Depois, a gente teve uma conversa? não da rainha, sabe? Mas da Elizabeth. Foi uma conversa muito humana. Durante o papo ela riu, deu gargalhadas. Ela chorou quando eu comentei que a minha avó tinha acabado de morrer antes de eu viajar e que eu cheguei a pensar em não ir por causa da tristeza que estava sentindo. Ela se emocionou e chorou mesmo, de derramar lágrima. Ali a gente pôde conhecer a pessoa que existe por trás da rainha, que quase ninguém tem essa oportunidade de conhecer.

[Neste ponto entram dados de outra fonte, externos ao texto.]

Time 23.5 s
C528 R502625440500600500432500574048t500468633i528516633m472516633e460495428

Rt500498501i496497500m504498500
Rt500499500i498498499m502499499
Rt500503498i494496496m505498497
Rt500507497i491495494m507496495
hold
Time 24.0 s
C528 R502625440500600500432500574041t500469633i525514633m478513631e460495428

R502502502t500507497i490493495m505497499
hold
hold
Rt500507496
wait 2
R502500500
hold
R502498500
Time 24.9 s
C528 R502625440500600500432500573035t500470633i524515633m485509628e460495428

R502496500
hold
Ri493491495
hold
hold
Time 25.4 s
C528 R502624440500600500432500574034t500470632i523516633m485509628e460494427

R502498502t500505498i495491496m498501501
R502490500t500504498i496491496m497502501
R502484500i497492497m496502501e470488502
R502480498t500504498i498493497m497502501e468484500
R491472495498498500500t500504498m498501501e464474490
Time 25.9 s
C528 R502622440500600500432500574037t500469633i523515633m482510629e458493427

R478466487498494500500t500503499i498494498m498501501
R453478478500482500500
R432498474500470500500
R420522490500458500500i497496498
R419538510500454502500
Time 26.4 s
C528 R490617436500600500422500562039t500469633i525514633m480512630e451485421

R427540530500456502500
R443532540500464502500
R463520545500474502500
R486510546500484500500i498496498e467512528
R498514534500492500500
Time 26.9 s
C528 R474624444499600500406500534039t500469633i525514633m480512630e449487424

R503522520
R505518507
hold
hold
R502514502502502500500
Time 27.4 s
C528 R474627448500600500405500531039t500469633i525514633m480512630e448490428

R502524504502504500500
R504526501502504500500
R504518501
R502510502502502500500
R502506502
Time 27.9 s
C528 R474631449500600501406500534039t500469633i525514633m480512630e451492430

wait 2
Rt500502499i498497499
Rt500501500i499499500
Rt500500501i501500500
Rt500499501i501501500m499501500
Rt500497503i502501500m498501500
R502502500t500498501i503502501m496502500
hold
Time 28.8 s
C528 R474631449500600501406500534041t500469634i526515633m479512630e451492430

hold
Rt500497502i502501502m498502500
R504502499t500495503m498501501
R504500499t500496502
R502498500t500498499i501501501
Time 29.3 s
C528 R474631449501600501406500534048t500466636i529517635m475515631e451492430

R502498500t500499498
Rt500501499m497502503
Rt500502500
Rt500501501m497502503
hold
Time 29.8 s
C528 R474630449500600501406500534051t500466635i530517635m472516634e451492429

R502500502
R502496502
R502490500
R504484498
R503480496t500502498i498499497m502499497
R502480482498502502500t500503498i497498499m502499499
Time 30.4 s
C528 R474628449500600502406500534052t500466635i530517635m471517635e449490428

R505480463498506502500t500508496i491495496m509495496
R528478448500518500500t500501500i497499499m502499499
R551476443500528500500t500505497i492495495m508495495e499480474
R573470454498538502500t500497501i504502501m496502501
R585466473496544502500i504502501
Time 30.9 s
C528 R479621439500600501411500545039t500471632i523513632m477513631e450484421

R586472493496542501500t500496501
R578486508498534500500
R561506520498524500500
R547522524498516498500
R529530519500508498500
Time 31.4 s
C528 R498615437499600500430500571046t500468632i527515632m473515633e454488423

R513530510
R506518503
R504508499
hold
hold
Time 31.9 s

É um fardo muito grande. Eu imagino um monarca, na Inglaterra ou em qualquer país, no momento que nasce a vida particular está sequestrada, eu diria até que a felicidade de certa forma está sequestrada.

Você carrega um fardo que, no caso da Inglaterra, é o peso de um país que tanto sofrimento já trouxe para o mundo, tanto pilhou, tanto colonizou e utilizou-se de um trabalho explorado ou escravizado de vários outros países. Inevitavelmente um monarca tem uma vida cheia de contradições.

Muitas pessoas progressistas como você têm dificuldade de enxergar o lado humano de uma rainha como ela.

Tem um ponto importante que é o seguinte: ela poderia ter sido uma monarca, digamos, mais caridosa, mais bondosa, poderia ter abdicado do trono para a Inglaterra não ter mais monarquia? Podemos inventar qualquer coisa na nossa cabeça para tentar imaginar uma rainha mais "boazinha", usando a linguagem popular.

Mas eu acho que é muito fácil também imaginar uma rainha muito mais danosa que ela. Uma rainha, enfim, que tivesse um alinhamento claro com a extrema-direita ou com as ditaduras ou com outros tipos de regime.

Por isso a fala do Lula, ontem, de que ela foi uma pessoa que sempre soube sentar, conversar e conviver com a diversidade e as adversidades.

Existe uma questão geracional. Vamos lembrar que era uma pessoa de 96 anos, que nasceu em outra geração.

Ela foi tocando essa vida com coragem, com capacidade de diálogo e na Inglaterra conseguiu resgatar a paixão do povo inglês pela monarquia. A vida da monarca é claramente cheia de contradições, carrega todo esse peso de um país que tanto mal fez para o mundo, principalmente para o mundo mais pobre.

Mas a experiência que eu tive foi com a pessoa por trás da rainha. E essa pessoa se mostrou incrivelmente humana no segundo encontro que a gente teve.

Eu sou muito grato porque foi graças ao primeiro encontro que tive com ela e à condecoração que ela me ofereceu que passei a viajar o Brasil inteiro pra falar sobre não-violência e sobre o meu livro. Passei a conhecer o país e graças a isso eu comecei a estudar a questão da desigualdade, que me incomodou muito nessas viagens.

Então, a ficha caiu quando eu entendi os motivos da desigualdade e por isso eu estou hoje, sim, no campo progressista, que é um campo supercrítico à rainha e à monarquia de uma forma geral.

Mas eu não tenho como deixar de ser grato a tudo que ela representou na minha vida. Não tenho como não lembrar de uma maneira muito carinhosa do encontro que a gente teve e da humanidade que ela demonstrou ali.

Sou um crítico total da forma exploradora, colonizadora e manipuladora como a Inglaterra atuou ao longo da história. Mas uma rainha nasce com isso já em curso e sem poder muito além do simbólico. Enfim, consigo imaginar uma rainha muitas vezes pior do que ela, mas é difícil imaginar uma muito melhor, dadas, as circunstâncias.